THE Prime Minister's Cabinet has deferred the Draft Education Policy 1998-2010 prepared by the Ministry of Education. News reports had it that the Cabinet discussed the draft for several hours, found it wanting, and appointed a Cabinet Committee to formulate a National Education Policy. The Cabinet Committee has desired that educationists who had not been consulted earlier be asked to comment on the Draft and participate in the process of revising it. Apparently the official plan to complete the process of revising the Draft in about four weeks a task that strikes me as impossible.

I am among those who have been invited to express their views on the draft and make additional proposals "explaining in detail the objectives, rationale, policy initiatives, plan of action etc." Given the difficulty of meeting this challenge in a week, the time allowed to prepare "the detailed proposals mentioned above", I sought the assistance of colleagues, who, unlike me, have hands-on experience of education in Pakistan. It is a measure of their commitment to education in this country that all the ten academics, invited on a short notice, met in the afternoon for two and a half hours. All are highly qualified teachers and scholars; some are internationally known scientists. None had been involved, directly or indirectly, in preparing the Draft in question and, excepting me, none had yet been invited to contribute to the current process of revising it. Only a few had actually seen the draft. For their benefit, I read out the section on higher education. There was at first a stunned silence, then people talked. A gist of what I heard follows.

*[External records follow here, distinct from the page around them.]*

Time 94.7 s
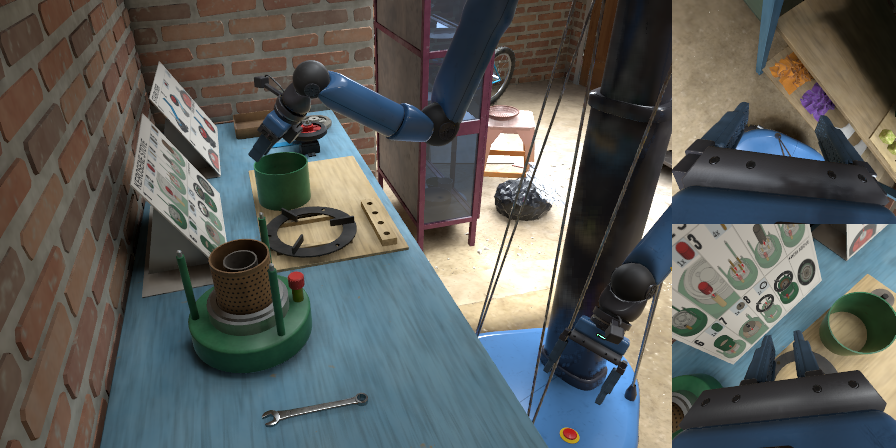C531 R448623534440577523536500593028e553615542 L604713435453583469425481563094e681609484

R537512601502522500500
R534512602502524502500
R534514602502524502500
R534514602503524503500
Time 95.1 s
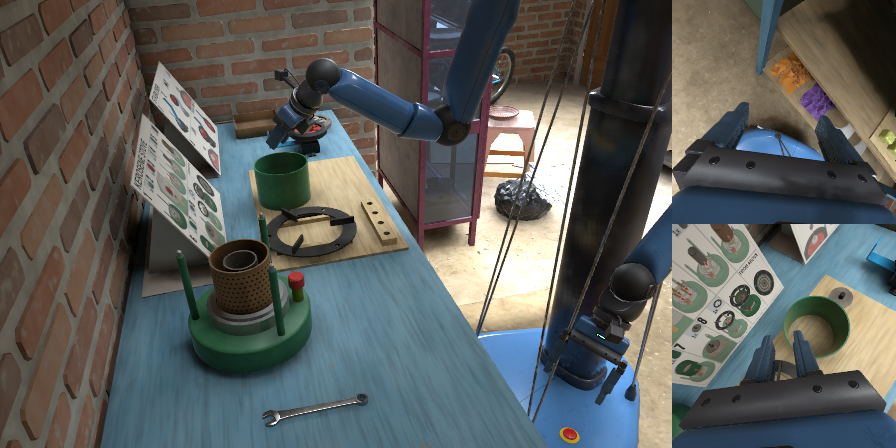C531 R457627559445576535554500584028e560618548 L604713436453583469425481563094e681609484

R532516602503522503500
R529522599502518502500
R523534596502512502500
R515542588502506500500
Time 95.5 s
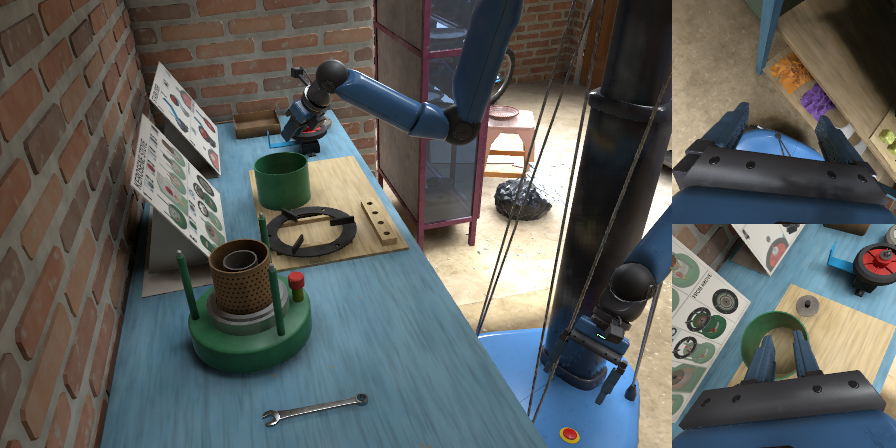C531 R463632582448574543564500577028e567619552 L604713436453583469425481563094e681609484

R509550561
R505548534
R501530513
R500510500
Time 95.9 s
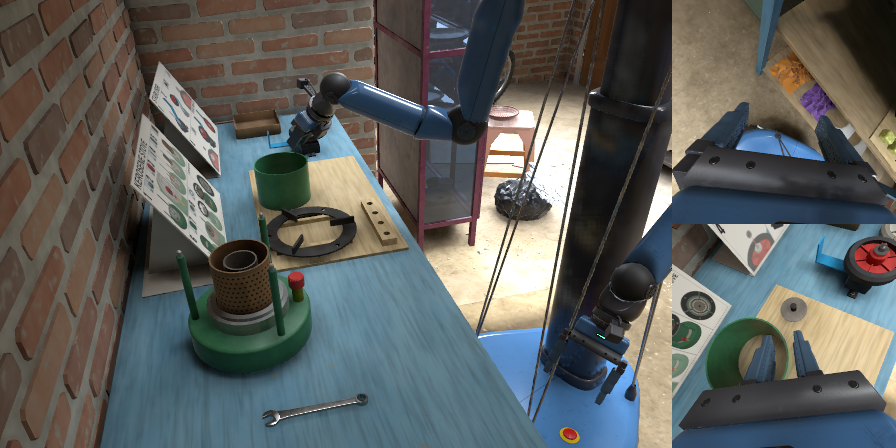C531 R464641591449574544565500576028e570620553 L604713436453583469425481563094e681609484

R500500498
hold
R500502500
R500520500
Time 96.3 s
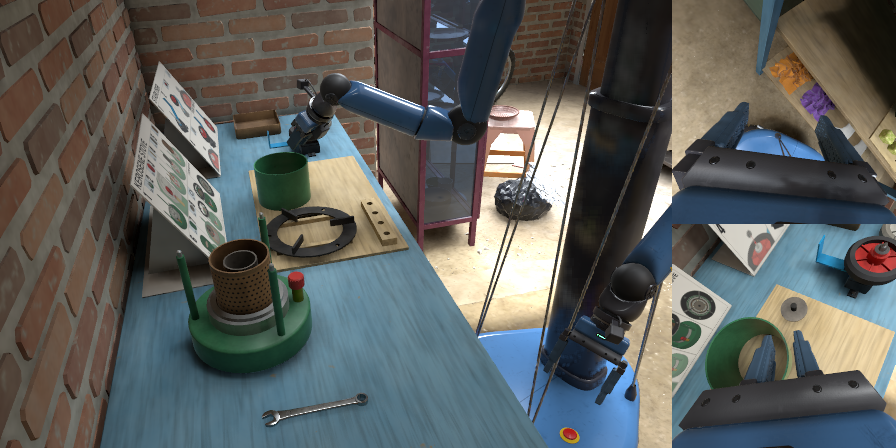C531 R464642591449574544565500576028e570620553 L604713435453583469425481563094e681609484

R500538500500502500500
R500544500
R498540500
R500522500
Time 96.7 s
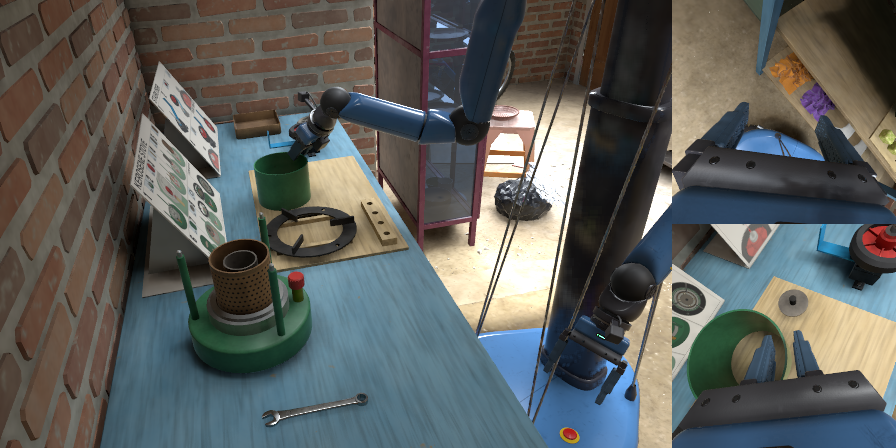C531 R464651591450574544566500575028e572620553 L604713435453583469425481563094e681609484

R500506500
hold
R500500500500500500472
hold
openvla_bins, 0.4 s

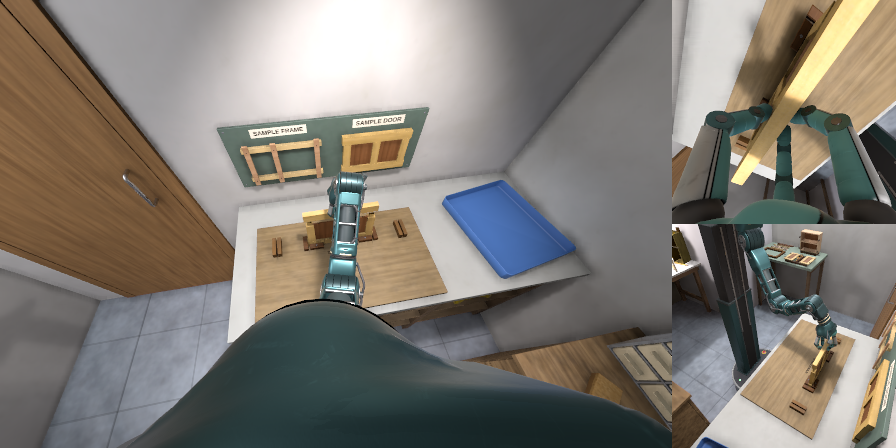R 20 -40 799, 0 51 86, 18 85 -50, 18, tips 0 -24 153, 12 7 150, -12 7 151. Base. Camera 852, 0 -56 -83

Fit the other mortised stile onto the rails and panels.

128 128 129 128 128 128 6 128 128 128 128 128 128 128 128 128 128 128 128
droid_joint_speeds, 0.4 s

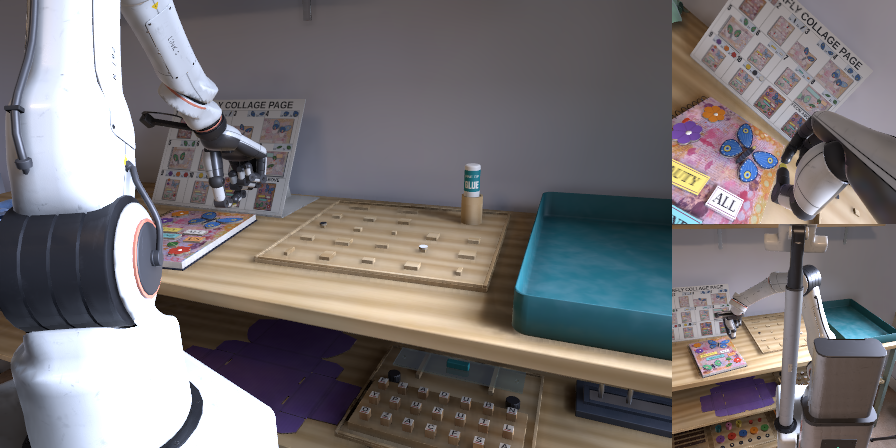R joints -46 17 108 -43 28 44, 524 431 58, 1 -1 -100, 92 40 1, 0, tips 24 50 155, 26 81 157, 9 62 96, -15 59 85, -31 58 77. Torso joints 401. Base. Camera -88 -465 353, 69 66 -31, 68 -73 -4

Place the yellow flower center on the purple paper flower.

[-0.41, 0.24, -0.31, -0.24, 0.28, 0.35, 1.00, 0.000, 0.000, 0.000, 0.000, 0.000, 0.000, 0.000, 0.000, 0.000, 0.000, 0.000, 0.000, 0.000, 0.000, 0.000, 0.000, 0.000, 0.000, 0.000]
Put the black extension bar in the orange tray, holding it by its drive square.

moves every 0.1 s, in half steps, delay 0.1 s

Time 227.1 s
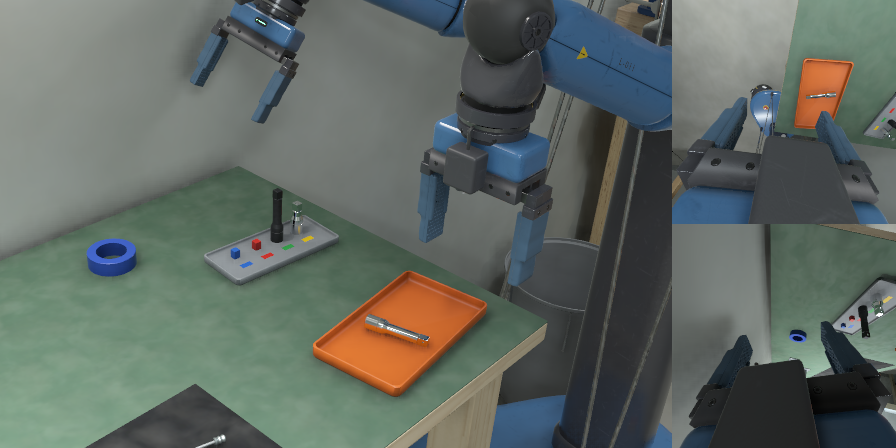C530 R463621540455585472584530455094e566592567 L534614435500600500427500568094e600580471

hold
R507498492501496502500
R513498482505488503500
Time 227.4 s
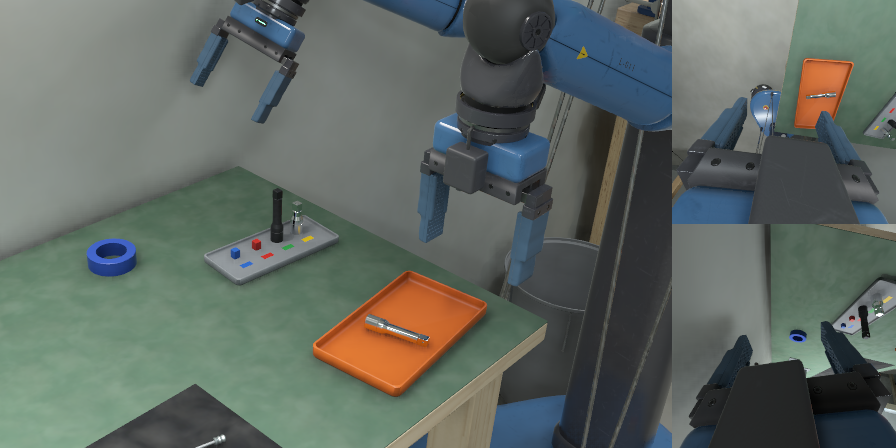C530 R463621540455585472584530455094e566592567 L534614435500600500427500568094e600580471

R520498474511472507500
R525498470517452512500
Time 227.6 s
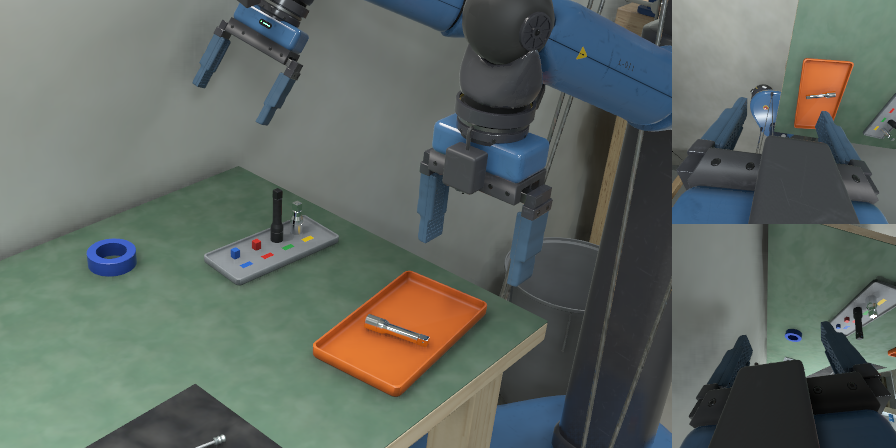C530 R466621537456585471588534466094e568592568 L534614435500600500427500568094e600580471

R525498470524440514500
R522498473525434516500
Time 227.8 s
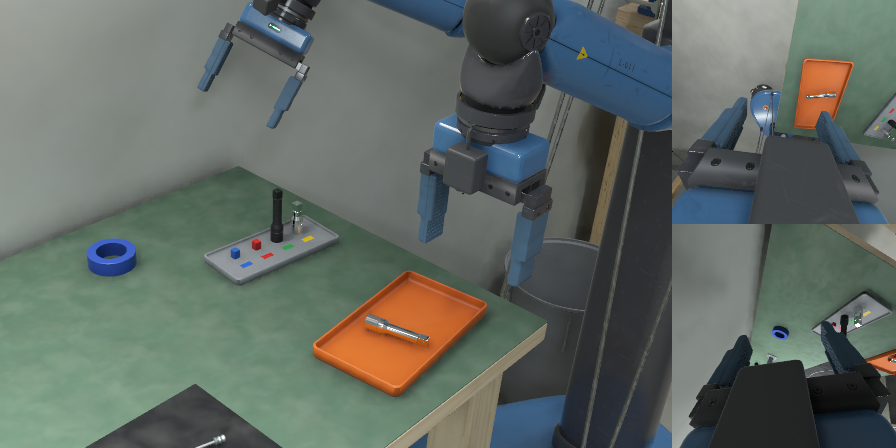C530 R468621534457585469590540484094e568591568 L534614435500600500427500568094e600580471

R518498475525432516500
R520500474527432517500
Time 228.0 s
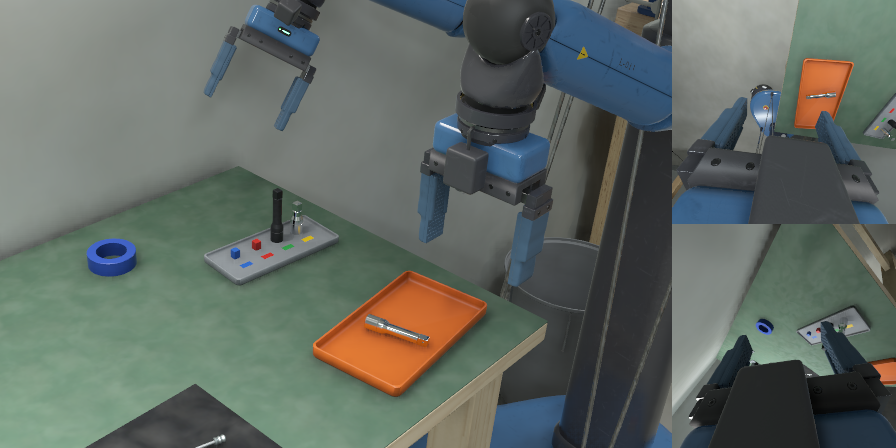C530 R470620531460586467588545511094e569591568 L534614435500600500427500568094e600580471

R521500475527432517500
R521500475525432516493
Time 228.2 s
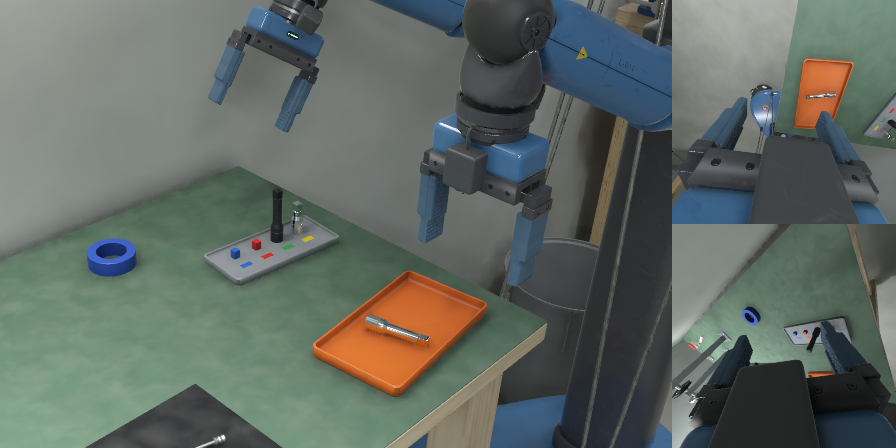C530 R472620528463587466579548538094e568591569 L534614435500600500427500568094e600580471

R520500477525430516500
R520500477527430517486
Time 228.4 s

The drafting process of the Education Policy violated three fundamental requirements for developing a viable plan of education: openness, transparency, and critical debate. This exercise was apparently carried out outside of public view by persons whose identities, outlook, and qualifications are not known even to those of us who are in the business of teaching and research. It was not open to public discussion, criticism or comment. Even after the document had been finalized, it remained a "top secret" until the Cabinet decided to make it available to a very select group of academics. "I never heard", summed up a physicist with years of research experience at major institutions in the United States, "of an educational proposal being treated as a classified document." Everywhere and in all situations, plans of education or curricula are products of long, often tedious consultative processes and collective debates. Whatever the identity of its authors, this document is the product of a closed structure and outdated bureaucratic outlook." Two persons noted that they had attended Mr Ahsan Iqbal's year 2010 consultative meetings but "nothing people said there has been reflected in this Draft."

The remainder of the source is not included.